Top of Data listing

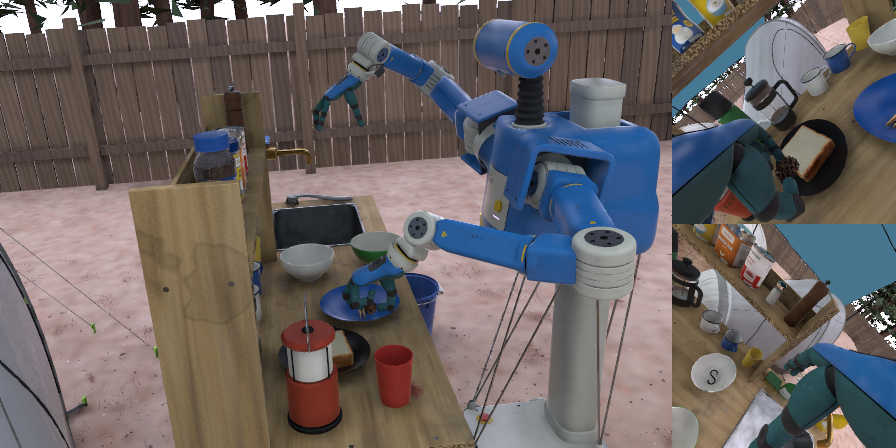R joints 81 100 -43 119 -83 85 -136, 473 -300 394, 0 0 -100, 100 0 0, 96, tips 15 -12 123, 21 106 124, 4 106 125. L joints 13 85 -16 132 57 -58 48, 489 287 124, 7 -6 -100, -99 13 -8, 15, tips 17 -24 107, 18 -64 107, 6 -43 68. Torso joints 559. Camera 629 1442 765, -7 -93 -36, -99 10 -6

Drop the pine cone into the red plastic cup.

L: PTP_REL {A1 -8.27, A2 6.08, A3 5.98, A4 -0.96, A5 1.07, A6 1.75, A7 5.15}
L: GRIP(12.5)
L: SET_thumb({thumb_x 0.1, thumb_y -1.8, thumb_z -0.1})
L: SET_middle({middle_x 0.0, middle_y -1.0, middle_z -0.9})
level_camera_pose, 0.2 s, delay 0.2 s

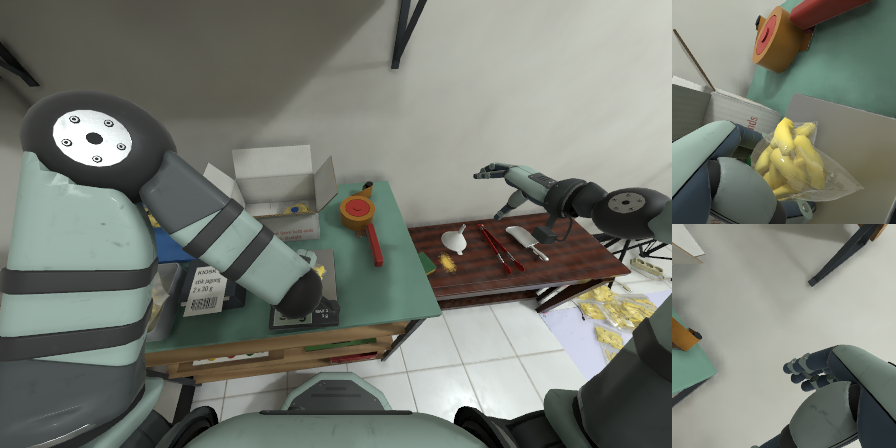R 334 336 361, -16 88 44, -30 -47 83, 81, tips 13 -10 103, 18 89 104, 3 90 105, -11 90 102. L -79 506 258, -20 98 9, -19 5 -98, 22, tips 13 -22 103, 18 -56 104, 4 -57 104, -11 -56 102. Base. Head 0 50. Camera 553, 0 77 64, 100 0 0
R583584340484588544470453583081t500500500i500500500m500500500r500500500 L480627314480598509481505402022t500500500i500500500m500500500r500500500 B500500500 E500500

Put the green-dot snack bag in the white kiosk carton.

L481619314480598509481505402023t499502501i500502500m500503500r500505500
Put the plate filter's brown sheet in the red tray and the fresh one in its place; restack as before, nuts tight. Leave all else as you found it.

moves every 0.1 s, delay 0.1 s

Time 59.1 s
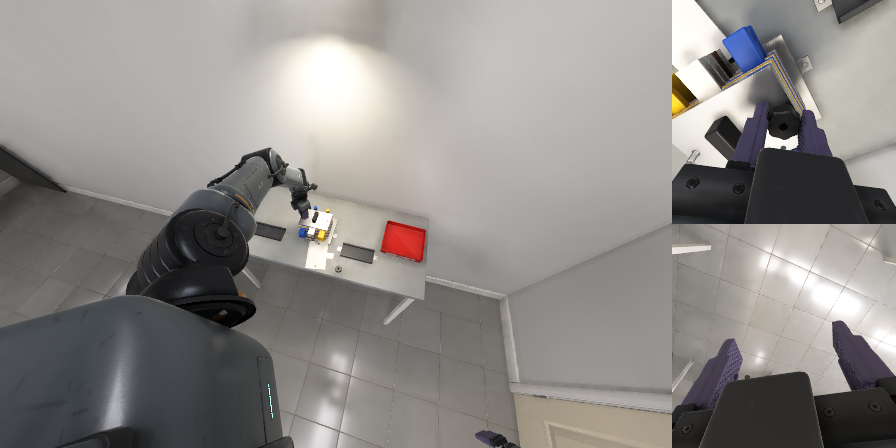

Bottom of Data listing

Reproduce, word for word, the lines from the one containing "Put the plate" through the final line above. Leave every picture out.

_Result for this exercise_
Put the plate filter's brown sheet in the red tray and the fresh one in its place; restack as before, nuts tight. Leave all else as you found it.

moves every 0.1 s, delay 0.1 s

Time 59.1 s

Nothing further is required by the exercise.